Continue to create parts without assembling them yet into wedges. This video gives a better idea of that process.

TIPS:
* Read the instructions first.
* Use a design wall or dedicated space to arrange the segments. Don’t trust that you can keep them organized without it.
* When dividing the wedge into sections, make the centermost section larger than your first instincts suggest.
* Strata should be about 10″ deep, and made from about 5 strips each. The outer strips should be the widest.
* Aligning wedge sections is tricky. Remember you’re using a 1/4″ seam allowance. Once seamed, the long edges should line up reasonably well. If they don’t, fix it before going on.
* When you need to trim the outside edge of each wedge, try this: put two pieces of blue tape on the undersides of 2 long rulers. Smooth out the wedge on the cutting mat, and then line up one of the long rulers to the real 1/4″, with most of the ruler OFF the wedge. Then line up the other one to the 1/4″ on the other side. Stick the 2 rulers down. Put the paper wedge into the middle of that, trying to get it to line up well on both sides. It might not, but do the best you can. Hold down the paper as your template. Move the long rulers out of the way. Trim that outside edge 1/4″ away from the paper template.
* Mark the point at the center tip of the wedge before you move the paper template. This gives you the mark for sewing the points together.
* On the outside segments (cut separately from the wedges, and made from background fabric,) add an extra quarter inch or more to the outside edge of each. This will give you room to trim the edges without losing the design. Use a regular 1/4″ seam allowance for the interior edges.
* Square the kaleidoscope block before adding borders. Otherwise you’ll get waves that will never quilt out. The easiest way to square probably is to fold the block in half along a seam. Line that up as well as possible along a cutting mat line. Use a large square ruler to create a stable set-up on that line. Then use a long ruler to cut your edge, perfectly perpendicular to the long seam. If you’re making a 36″ finish block as per his main instructions, make your cut 18.25″ from the center point. Do this for each of the four sides. You should have plenty available to trim, since you added a little extra margin in the last step. Your goal is square and flat, 36.5″ unfinished. 

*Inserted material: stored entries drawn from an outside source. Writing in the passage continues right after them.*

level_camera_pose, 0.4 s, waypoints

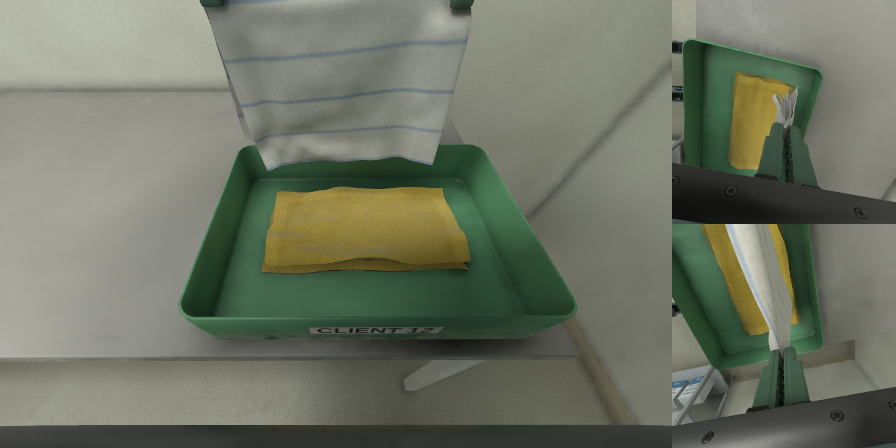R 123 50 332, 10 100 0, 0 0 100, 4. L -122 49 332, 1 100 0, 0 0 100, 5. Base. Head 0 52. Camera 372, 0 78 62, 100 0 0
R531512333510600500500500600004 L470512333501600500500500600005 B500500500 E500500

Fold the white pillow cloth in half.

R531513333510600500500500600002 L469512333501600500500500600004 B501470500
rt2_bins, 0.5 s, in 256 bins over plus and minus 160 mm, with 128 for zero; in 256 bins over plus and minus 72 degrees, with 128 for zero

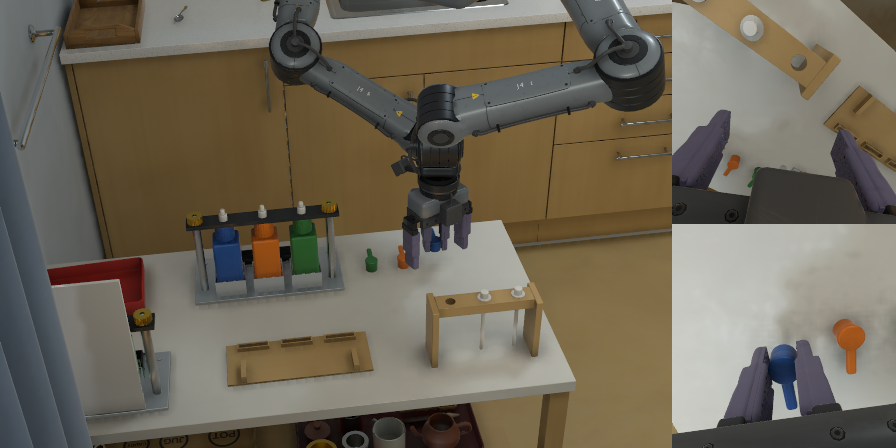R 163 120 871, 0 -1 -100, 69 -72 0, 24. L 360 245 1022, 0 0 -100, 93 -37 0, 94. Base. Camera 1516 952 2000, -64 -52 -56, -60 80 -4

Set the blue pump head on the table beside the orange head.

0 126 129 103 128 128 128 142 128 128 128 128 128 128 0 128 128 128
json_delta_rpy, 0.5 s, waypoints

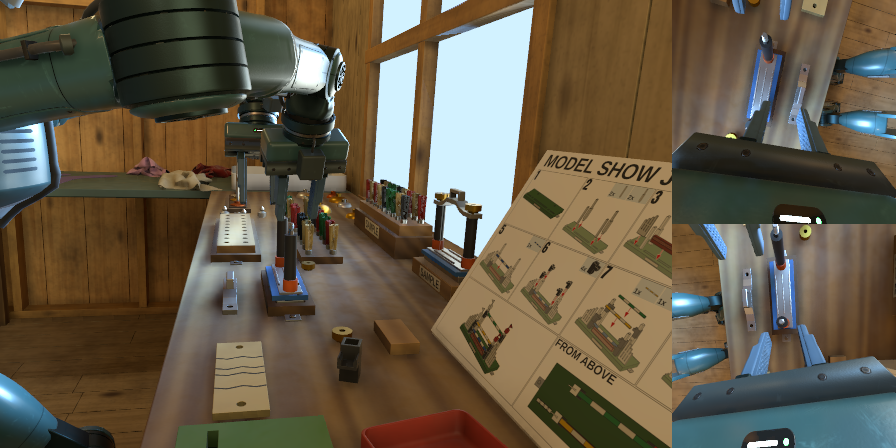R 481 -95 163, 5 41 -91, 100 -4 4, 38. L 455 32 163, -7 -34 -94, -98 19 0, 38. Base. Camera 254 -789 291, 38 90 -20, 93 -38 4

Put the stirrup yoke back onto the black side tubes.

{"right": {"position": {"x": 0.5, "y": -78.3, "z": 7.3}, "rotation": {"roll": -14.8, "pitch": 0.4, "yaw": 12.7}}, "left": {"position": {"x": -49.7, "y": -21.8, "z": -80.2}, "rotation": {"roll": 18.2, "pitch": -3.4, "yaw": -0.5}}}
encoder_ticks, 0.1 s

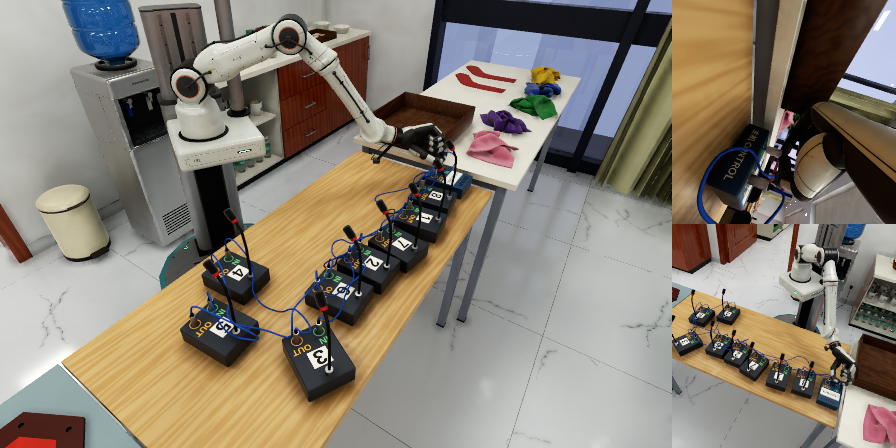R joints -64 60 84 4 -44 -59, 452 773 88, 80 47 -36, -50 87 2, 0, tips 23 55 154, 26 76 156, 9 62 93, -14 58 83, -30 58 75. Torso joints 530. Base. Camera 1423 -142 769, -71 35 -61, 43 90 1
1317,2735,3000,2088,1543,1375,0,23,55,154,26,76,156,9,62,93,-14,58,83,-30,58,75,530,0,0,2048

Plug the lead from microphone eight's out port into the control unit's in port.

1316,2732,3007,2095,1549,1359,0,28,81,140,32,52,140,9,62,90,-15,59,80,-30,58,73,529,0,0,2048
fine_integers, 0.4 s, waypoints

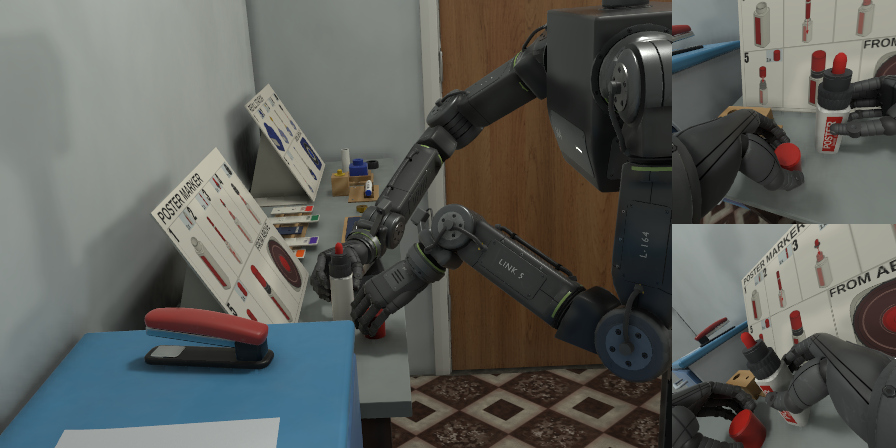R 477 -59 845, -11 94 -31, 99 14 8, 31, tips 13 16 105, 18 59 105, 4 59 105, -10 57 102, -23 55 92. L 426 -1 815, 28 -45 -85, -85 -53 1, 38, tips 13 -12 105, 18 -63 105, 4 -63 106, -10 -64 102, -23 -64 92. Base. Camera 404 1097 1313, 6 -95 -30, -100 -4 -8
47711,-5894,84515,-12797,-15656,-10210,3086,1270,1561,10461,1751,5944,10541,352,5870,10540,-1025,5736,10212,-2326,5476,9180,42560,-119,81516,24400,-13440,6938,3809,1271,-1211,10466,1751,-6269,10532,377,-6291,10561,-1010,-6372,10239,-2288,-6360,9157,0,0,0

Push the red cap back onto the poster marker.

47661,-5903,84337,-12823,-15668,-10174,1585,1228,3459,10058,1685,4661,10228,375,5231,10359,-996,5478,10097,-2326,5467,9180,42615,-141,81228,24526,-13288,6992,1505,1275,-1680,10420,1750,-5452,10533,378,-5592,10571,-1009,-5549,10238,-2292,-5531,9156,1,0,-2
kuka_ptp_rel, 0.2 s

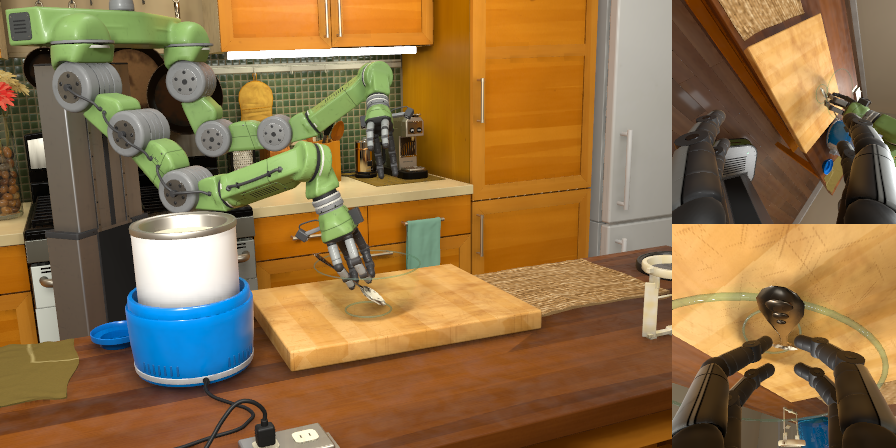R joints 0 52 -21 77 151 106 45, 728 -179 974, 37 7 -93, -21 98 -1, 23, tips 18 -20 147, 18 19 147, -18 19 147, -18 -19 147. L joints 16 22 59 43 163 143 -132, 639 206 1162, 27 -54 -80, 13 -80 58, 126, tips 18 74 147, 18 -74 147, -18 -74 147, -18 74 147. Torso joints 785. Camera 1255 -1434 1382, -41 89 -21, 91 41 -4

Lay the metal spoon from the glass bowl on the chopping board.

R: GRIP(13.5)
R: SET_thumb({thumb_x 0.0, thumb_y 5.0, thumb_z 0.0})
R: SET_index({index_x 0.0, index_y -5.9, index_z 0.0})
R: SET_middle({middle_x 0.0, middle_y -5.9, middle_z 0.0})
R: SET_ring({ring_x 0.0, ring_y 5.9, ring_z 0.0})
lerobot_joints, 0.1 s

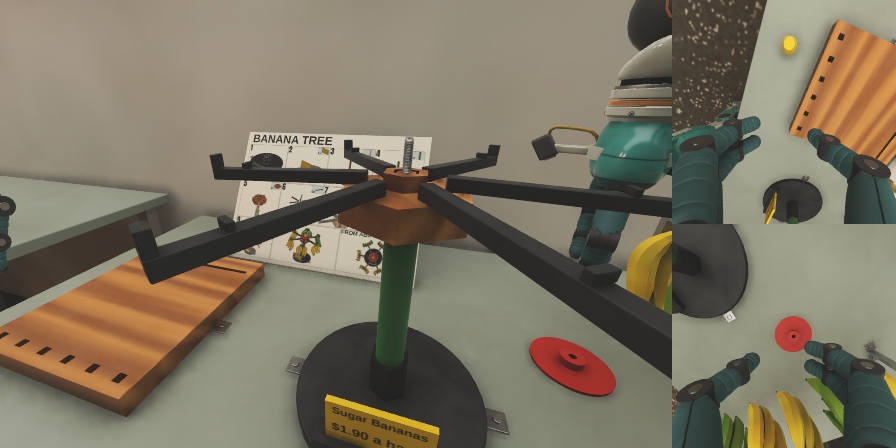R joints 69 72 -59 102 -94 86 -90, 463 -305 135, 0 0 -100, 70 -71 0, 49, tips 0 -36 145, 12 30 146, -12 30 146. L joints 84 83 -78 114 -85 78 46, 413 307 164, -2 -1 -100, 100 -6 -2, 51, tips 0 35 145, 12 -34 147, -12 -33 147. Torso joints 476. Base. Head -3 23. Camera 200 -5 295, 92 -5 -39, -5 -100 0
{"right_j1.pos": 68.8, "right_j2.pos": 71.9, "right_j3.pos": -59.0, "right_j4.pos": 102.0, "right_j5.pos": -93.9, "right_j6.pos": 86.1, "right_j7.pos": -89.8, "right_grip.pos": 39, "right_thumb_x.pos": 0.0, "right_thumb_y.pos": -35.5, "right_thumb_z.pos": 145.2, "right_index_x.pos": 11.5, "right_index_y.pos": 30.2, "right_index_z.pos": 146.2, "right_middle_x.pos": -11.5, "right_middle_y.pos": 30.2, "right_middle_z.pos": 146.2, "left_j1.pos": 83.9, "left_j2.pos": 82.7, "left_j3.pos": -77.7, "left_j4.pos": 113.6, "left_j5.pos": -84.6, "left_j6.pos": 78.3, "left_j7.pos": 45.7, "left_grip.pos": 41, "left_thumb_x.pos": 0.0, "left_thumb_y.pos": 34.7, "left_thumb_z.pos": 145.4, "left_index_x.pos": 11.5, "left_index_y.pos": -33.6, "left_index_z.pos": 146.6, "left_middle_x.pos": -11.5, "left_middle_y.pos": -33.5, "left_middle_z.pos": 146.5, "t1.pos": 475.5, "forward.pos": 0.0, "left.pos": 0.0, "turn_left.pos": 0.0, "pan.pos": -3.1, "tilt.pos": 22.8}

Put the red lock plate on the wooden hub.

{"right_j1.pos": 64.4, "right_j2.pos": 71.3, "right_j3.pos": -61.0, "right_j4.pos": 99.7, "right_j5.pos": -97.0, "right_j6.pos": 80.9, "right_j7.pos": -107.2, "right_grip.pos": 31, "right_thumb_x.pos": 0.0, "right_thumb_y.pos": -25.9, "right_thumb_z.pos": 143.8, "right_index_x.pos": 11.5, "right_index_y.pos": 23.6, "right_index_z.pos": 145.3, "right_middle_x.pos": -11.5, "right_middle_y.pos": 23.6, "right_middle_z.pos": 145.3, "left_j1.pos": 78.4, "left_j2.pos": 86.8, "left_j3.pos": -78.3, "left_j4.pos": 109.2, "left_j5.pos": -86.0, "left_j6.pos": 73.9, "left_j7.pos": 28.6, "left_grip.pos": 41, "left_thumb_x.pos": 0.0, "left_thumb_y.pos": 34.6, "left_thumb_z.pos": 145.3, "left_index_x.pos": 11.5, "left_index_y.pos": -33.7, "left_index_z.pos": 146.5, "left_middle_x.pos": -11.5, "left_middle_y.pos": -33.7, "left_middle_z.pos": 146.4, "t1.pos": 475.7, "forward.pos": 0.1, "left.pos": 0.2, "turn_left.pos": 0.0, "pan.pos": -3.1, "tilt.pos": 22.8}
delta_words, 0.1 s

Even with this, I had a couple of problems. First, I had trouble with getting my presser foot close enough when I sewed the last seam joining the quadrants together. That meant my very center was a little loose. I fixed this by hand-stitching it snugger. It’s not perfect, but it turned out okay.

Second, because of how I cut the segments on my wedges, I had nice sharp pinky-red points on 6 of my wedges, and dull, rounded green and blue “points” on the other 6. To fix this, I appliquéd purple points on them. You can see this with the top picture, and the slight overlap of those top and bottom points onto the green border. I actually like the way it turned out, but I’d do it differently if I do it again.

And final design notes: as with every quilt, this one gave me some design surprises. I had planned to use a different first border, a batik with all the colors used in the center. However, it didn’t provide enough contrast to the dark green background batik. The pale green print repeats the pale greens from the center (though it is different from both of them,) giving contrast in both color and value.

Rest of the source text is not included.